Posted: February 7th, 2005, 7:22 pm
by RedAlert
Given a 1-factor Hull-White interest rate model, what is the best way to estimate the mean reversion parameter that should be used?Presently I am calibrating to ATM Swaptions down the reverse diagonal of the swaption vol grid and so generating a piecewise constant Hull-White Vol curve. I'm unsure of the best way to determine the mean reversion and would be grateful for any suggestions,thanks,fred.
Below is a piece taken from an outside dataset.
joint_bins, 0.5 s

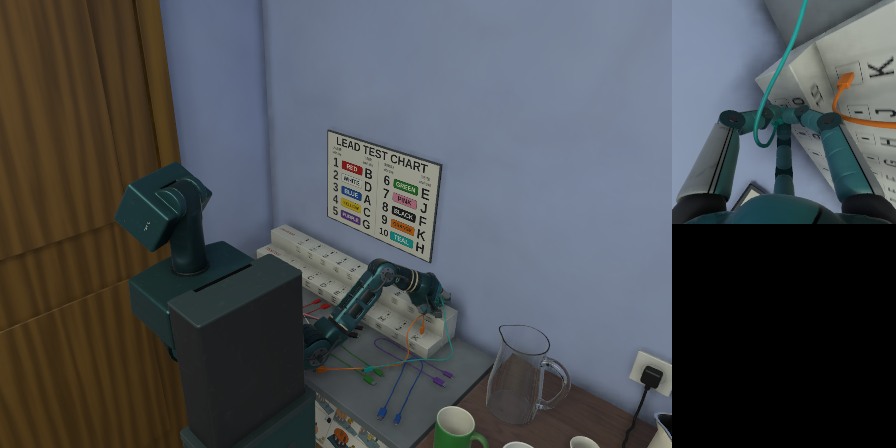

Calculating Mean Reversion for 1-Factor Hull-White

Posted: February 7th, 2005, 8:24 pm
by piterbarg
it depends on the product you are trying to price-V

Calculating Mean Reversion for 1-Factor Hull-White

Posted: February 8th, 2005, 3:57 am
by Hamish
1) Calib to ITT swaption like you did;2) Calib to caplets;3) Calib to the blend of above two.and that's it

Calculating Mean Reversion for 1-Factor Hull-White

Posted: February 8th, 2005, 7:13 am
by dicesare
I assume you are pricing bermuda swaption, thus the mean-reversion allows you to control correlations (aka auto-correlation) between short rate (or underlying swap rates) at different dates. Thus there are two ways to proceed :1) As suggested by Pat, you could manage a matrix of mean-reversion with respect to the 1st exercise of the bermuda and the tenor of the longest underlying swap.2) Second, you could tune the mean-rev to fit the auto-correlation of a multi-factor model.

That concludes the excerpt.